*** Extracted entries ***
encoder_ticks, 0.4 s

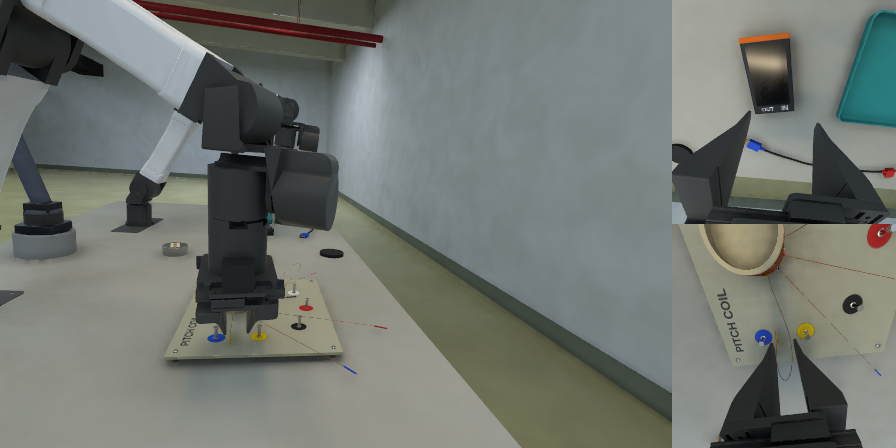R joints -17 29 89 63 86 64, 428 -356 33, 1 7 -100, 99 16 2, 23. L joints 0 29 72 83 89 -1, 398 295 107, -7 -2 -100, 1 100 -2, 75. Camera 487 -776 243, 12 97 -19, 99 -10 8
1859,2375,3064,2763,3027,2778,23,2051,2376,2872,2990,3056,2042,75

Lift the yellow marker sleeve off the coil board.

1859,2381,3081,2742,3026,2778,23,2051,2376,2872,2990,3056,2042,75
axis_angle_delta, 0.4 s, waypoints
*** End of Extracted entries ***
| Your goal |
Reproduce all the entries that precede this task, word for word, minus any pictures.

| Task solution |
encoder_ticks, 0.4 s

R joints -17 29 89 63 86 64, 428 -356 33, 1 7 -100, 99 16 2, 23. L joints 0 29 72 83 89 -1, 398 295 107, -7 -2 -100, 1 100 -2, 75. Camera 487 -776 243, 12 97 -19, 99 -10 8
1859,2375,3064,2763,3027,2778,23,2051,2376,2872,2990,3056,2042,75

Lift the yellow marker sleeve off the coil board.

1859,2381,3081,2742,3026,2778,23,2051,2376,2872,2990,3056,2042,75
axis_angle_delta, 0.4 s, waypoints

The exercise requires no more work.